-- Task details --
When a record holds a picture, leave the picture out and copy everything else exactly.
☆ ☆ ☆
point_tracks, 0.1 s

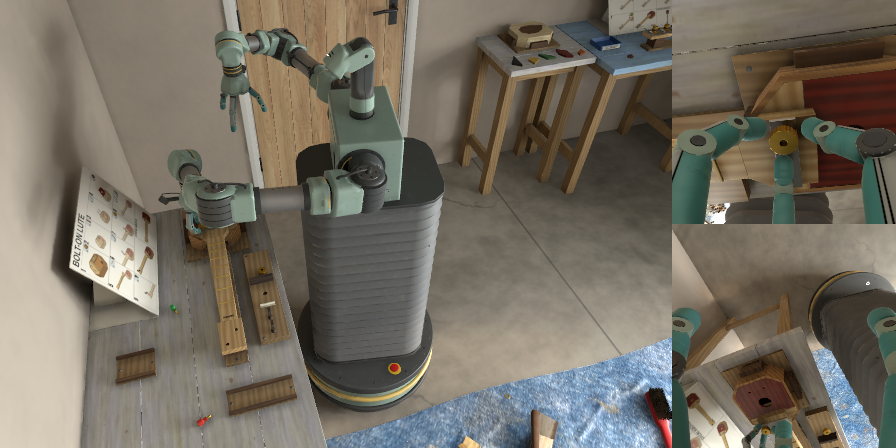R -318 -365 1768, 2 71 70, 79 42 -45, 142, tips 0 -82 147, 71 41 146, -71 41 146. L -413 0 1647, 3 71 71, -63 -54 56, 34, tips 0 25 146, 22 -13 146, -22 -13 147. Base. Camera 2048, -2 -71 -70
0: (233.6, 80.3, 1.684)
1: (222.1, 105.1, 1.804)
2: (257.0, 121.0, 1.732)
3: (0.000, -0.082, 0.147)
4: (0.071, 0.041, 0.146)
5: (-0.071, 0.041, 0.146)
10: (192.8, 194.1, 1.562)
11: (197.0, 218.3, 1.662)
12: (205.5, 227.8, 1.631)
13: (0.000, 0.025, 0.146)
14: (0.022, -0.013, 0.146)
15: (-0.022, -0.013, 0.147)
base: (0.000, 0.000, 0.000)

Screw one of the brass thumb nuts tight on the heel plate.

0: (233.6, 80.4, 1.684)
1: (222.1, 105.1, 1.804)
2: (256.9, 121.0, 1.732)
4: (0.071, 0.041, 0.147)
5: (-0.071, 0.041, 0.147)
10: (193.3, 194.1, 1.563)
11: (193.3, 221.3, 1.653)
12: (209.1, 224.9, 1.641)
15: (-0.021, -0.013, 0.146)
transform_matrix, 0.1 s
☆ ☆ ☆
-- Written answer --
point_tracks, 0.1 s

R -318 -365 1768, 2 71 70, 79 42 -45, 142, tips 0 -82 147, 71 41 146, -71 41 146. L -413 0 1647, 3 71 71, -63 -54 56, 34, tips 0 25 146, 22 -13 146, -22 -13 147. Base. Camera 2048, -2 -71 -70
0: (233.6, 80.3, 1.684)
1: (222.1, 105.1, 1.804)
2: (257.0, 121.0, 1.732)
3: (0.000, -0.082, 0.147)
4: (0.071, 0.041, 0.146)
5: (-0.071, 0.041, 0.146)
10: (192.8, 194.1, 1.562)
11: (197.0, 218.3, 1.662)
12: (205.5, 227.8, 1.631)
13: (0.000, 0.025, 0.146)
14: (0.022, -0.013, 0.146)
15: (-0.022, -0.013, 0.147)
base: (0.000, 0.000, 0.000)

Screw one of the brass thumb nuts tight on the heel plate.

0: (233.6, 80.4, 1.684)
1: (222.1, 105.1, 1.804)
2: (256.9, 121.0, 1.732)
4: (0.071, 0.041, 0.147)
5: (-0.071, 0.041, 0.147)
10: (193.3, 194.1, 1.563)
11: (193.3, 221.3, 1.653)
12: (209.1, 224.9, 1.641)
15: (-0.021, -0.013, 0.146)
transform_matrix, 0.1 s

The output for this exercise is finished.